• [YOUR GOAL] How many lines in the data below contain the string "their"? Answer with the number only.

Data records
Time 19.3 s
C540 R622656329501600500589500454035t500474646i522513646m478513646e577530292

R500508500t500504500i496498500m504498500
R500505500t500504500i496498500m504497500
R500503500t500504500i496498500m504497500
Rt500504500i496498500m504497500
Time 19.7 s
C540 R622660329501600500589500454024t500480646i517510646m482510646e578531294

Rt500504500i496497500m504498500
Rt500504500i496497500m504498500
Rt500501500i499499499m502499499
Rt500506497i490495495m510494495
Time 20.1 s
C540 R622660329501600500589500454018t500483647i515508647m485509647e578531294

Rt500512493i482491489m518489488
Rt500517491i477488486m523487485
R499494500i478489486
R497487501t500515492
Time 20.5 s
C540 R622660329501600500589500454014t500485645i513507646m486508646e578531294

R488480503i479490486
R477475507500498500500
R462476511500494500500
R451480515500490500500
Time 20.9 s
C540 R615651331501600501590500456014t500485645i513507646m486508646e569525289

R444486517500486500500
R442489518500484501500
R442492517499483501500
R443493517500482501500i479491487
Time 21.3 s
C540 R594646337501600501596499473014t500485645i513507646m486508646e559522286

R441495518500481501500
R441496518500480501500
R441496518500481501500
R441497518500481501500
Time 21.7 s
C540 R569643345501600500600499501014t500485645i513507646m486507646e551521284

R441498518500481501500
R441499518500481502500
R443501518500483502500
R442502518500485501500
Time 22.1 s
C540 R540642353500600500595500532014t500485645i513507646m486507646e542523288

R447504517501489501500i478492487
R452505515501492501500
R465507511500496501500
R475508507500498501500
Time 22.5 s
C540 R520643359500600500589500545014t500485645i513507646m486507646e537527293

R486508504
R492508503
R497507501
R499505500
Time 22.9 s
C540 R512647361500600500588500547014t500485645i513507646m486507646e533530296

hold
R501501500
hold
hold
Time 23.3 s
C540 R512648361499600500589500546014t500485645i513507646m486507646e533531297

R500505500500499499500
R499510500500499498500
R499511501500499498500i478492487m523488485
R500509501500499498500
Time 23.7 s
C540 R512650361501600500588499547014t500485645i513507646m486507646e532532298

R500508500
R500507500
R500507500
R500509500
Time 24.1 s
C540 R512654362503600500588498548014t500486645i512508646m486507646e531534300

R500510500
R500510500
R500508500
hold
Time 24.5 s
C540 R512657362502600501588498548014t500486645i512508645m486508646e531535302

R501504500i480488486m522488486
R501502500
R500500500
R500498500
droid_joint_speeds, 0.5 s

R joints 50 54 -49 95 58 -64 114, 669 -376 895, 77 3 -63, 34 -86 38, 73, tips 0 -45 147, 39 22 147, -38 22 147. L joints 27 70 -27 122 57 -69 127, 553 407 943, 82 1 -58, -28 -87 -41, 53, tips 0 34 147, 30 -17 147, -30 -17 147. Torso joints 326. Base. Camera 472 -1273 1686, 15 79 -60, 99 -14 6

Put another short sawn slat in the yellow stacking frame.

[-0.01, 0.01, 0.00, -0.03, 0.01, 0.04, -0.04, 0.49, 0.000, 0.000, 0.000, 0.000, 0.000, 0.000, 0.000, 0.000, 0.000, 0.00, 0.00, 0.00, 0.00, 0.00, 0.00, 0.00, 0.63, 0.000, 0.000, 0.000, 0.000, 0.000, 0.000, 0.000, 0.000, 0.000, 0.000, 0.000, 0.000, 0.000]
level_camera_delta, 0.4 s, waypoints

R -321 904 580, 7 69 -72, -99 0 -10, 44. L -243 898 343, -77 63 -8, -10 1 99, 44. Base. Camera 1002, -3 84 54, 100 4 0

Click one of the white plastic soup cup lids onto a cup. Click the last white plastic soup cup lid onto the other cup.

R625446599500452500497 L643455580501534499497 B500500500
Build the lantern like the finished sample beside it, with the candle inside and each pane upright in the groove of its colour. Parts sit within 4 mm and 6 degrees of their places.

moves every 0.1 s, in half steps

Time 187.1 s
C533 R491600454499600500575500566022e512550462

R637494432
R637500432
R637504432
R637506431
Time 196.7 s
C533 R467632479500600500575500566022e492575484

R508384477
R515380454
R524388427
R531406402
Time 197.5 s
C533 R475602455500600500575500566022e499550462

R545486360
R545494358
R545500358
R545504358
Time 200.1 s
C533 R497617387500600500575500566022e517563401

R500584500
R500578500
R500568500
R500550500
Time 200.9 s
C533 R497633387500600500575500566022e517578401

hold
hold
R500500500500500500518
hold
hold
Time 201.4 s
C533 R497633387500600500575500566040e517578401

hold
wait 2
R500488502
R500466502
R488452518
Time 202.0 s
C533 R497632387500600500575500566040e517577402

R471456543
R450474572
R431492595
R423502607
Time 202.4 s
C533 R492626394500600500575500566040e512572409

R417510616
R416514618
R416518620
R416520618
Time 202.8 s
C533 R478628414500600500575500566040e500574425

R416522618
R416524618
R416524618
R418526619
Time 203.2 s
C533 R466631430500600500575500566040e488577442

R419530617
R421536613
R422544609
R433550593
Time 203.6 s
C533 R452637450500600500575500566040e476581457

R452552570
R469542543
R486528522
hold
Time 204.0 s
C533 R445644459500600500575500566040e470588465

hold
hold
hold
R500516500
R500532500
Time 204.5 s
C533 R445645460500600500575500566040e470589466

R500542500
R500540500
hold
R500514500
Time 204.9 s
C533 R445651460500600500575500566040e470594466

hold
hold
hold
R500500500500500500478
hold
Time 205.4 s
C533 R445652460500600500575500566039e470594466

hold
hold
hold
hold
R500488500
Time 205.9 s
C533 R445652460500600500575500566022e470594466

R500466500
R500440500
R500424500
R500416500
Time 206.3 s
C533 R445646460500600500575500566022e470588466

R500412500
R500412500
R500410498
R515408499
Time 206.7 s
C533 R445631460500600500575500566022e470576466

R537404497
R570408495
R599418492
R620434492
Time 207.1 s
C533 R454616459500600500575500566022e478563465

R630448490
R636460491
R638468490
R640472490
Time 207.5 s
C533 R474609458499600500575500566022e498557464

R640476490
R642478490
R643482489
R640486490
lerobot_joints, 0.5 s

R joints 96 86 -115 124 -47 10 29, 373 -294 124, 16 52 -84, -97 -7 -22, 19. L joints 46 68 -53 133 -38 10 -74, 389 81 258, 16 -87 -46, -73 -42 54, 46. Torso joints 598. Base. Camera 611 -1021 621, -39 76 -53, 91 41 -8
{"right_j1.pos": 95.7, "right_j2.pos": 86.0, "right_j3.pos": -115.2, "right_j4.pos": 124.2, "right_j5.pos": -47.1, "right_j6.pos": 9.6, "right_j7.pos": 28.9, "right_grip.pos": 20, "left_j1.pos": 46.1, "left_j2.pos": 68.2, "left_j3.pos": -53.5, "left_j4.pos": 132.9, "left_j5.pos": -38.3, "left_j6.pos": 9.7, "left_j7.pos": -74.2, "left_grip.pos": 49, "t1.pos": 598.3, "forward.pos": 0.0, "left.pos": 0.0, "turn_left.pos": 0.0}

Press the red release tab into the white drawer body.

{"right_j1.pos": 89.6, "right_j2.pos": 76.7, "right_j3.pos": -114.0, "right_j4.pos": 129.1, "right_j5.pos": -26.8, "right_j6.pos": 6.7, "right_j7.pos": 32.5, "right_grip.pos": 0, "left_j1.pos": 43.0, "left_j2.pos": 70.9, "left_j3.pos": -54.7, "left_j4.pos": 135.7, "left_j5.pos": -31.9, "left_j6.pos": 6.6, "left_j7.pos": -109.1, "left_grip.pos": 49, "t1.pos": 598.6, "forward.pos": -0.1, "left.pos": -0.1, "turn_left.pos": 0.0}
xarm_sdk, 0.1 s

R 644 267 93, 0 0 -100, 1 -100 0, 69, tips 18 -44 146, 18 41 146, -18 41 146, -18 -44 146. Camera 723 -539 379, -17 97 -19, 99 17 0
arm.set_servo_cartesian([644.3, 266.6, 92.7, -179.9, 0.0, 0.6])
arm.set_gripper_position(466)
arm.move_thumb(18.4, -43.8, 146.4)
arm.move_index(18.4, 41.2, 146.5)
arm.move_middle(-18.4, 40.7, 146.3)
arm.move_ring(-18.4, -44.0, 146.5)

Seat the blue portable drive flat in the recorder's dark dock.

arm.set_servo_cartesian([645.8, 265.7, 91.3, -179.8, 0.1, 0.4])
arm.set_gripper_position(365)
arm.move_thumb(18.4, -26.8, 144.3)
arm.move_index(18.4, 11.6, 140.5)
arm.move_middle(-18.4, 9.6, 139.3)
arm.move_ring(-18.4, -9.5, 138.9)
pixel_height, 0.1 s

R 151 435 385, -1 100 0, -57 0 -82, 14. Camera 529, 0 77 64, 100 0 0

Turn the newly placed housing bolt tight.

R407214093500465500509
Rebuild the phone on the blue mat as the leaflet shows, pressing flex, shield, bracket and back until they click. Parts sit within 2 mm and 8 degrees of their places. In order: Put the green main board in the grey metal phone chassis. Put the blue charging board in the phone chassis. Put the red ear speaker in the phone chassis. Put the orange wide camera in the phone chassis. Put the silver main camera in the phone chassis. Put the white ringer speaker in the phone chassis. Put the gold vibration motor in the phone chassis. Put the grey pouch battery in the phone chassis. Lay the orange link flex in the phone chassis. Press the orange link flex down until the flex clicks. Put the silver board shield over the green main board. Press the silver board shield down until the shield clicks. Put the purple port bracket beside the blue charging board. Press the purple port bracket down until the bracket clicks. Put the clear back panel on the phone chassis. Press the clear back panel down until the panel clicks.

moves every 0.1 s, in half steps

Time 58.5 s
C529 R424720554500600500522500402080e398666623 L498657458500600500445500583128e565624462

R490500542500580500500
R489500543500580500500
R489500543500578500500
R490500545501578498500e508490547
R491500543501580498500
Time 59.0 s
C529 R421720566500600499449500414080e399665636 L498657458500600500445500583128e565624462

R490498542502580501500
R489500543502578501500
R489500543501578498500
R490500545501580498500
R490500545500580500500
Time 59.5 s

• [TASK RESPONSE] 2